Apply manually without tuned:

for cpu in /sys/devices/system/cpu/cpu*/cpufreq/scaling_governor; do
    echo performance | sudo tee "$cpu"
done

Memory

Setting Value Reason
transparent_hugepage madvise THP only for applications that request it. always causes compaction stalls.
vm.swappiness 0 Never swap. MinIO AIStor servers should have enough RAM.
vm.vfs_cache_pressure 50 Keeps inode/dentry caches longer, reducing XFS metadata re-reads.
vm.dirty_background_ratio 3 Start background writeback at 3% of RAM. Prevents sudden bursts.
vm.dirty_ratio 10 Force synchronous writeback at 10% of RAM.
vm.max_map_count 524288 MinIO AIStor memory-maps many files concurrently.

XFS filesystem

Setting Value Reason
fs.xfs.xfssyncd_centisecs 72000 Delays XFS sync daemon to 12 minutes. MinIO AIStor manages its own fsync calls.

Scheduler

Setting Value Reason
kernel.sched_migration_cost_ns 5000000 Increases the threshold for migrating tasks between CPUs from 0.5ms to 5ms. Reduces cache thrashing on NUMA systems.
kernel.numa_balancing 1 Allows the kernel to migrate pages closer to the CPU accessing them.
kernel.hung_task_timeout_secs 85 Prevents false hung-task warnings during heavy NVMe I/O.

Network

Network settings have the largest impact for high-bandwidth deployments.

TCP buffer sizes

sudo sysctl -w net.core.wmem_max=67108864
sudo sysctl -w net.core.rmem_max=67108864
sudo sysctl -w net.ipv4.tcp_rmem="4096 1048576 67108864"
sudo sysctl -w net.ipv4.tcp_wmem="4096 1048576 67108864"

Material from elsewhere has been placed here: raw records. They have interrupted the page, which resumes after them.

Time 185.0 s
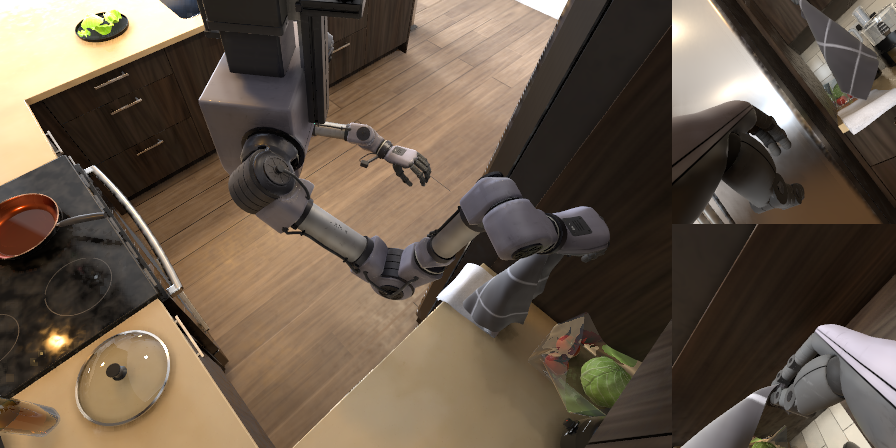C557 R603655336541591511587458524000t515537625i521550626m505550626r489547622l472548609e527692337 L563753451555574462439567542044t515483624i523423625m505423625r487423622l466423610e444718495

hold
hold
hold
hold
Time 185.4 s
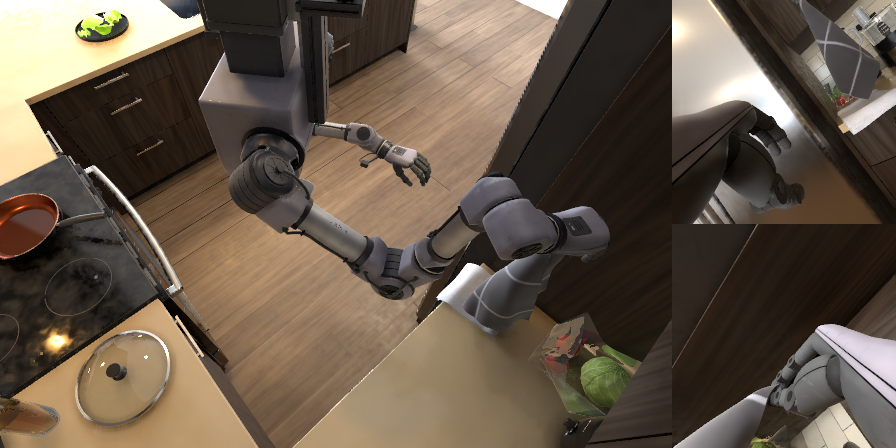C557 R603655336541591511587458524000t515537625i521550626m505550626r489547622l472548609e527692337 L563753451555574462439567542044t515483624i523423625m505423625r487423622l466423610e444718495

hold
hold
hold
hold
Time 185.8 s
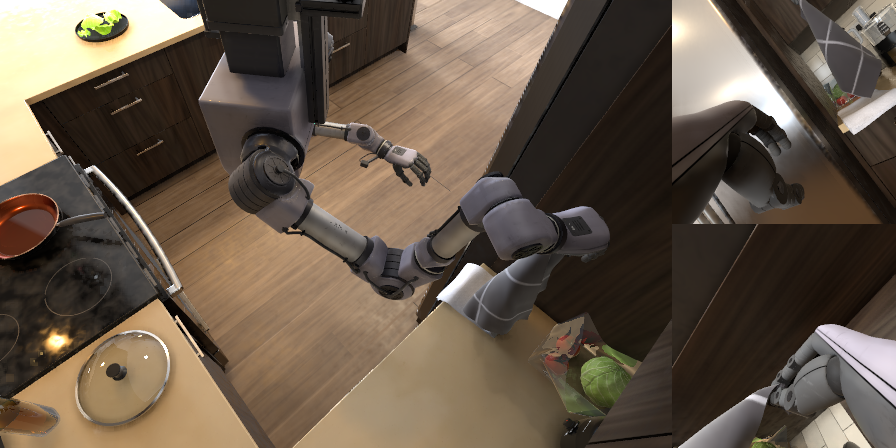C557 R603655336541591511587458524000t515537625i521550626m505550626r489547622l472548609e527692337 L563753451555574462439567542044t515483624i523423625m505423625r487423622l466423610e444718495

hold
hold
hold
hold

TCP throughput is bounded by window_size / RTT (bandwidth-delay product). At 400 Gbps with 0.1ms RTT, a single stream needs approximately 5 MB of buffer. The 64 MB maximum provides headroom for longer paths and many concurrent streams.

Do not reduce TCP buffer maximums below 4 MB on 100G or faster networks. The older 4 MB defaults were sized for 10G and bottleneck individual TCP streams.

Low-latency settings

Setting Value Reason
net.core.busy_read 50 Busy-poll on read() for 50us before sleeping. Reduces latency at cost of CPU.
net.core.busy_poll 50 Busy-poll on poll()/select() for 50us.
net.ipv4.tcp_timestamps 1 Keeps timestamps enabled for accurate RTT estimation and CUBIC congestion recovery.
net.ipv4.tcp_slow_start_after_idle 0 Keeps congestion window warm on idle connections. Prevents throughput drops after brief pauses.

Connection handling

Setting Value Reason
net.core.netdev_max_backlog 250000 Queue size for incoming packets when the CPU cannot keep up. Prevents drops at 400G.
net.ipv4.ip_local_port_range 1024 65535 Approximately 64K ephemeral ports instead of the default 28K.
net.ipv4.tcp_fin_timeout 15 Reclaim FIN_WAIT2 connections after 15s instead of 60s.
net.ipv4.tcp_mtu_probing 1 Detects and works around MTU black holes.

NIC configuration

These settings must be applied separately from the tuned profile. Test each change independently to measure the impact on your workload.

Jumbo frames (MTU)

Enable jumbo frames on all data NICs:

NIC=$(ip -o addr show | grep '<data-subnet>' | awk '{print $2}')
ip link set $NIC mtu 9000

Standard 1500-byte frames create excessive per-packet overhead at 400G line rate. A single 400 Gbps link receiving 1500-byte frames processes approximately 33 million packets per second. With 9000-byte jumbo frames, this drops to approximately 5.5 million, reducing interrupt rate and CPU overhead by 6x.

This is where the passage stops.